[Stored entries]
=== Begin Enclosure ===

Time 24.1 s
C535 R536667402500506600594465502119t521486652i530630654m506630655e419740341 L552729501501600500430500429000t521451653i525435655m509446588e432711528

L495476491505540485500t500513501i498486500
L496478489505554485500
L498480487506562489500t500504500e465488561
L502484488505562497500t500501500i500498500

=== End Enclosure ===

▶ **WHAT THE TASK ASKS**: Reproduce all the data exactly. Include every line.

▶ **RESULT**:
Time 24.1 s
C535 R536667402500506600594465502119t521486652i530630654m506630655e419740341 L552729501501600500430500429000t521451653i525435655m509446588e432711528

L495476491505540485500t500513501i498486500
L496478489505554485500
L498480487506562489500t500504500e465488561
L502484488505562497500t500501500i500498500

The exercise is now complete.